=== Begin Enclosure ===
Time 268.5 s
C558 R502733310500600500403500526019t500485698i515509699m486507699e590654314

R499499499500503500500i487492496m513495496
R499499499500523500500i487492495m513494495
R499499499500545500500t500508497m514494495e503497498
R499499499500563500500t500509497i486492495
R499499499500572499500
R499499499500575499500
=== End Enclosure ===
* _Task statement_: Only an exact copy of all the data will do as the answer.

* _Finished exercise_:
Time 268.5 s
C558 R502733310500600500403500526019t500485698i515509699m486507699e590654314

R499499499500503500500i487492496m513495496
R499499499500523500500i487492495m513494495
R499499499500545500500t500508497m514494495e503497498
R499499499500563500500t500509497i486492495
R499499499500572499500
R499499499500575499500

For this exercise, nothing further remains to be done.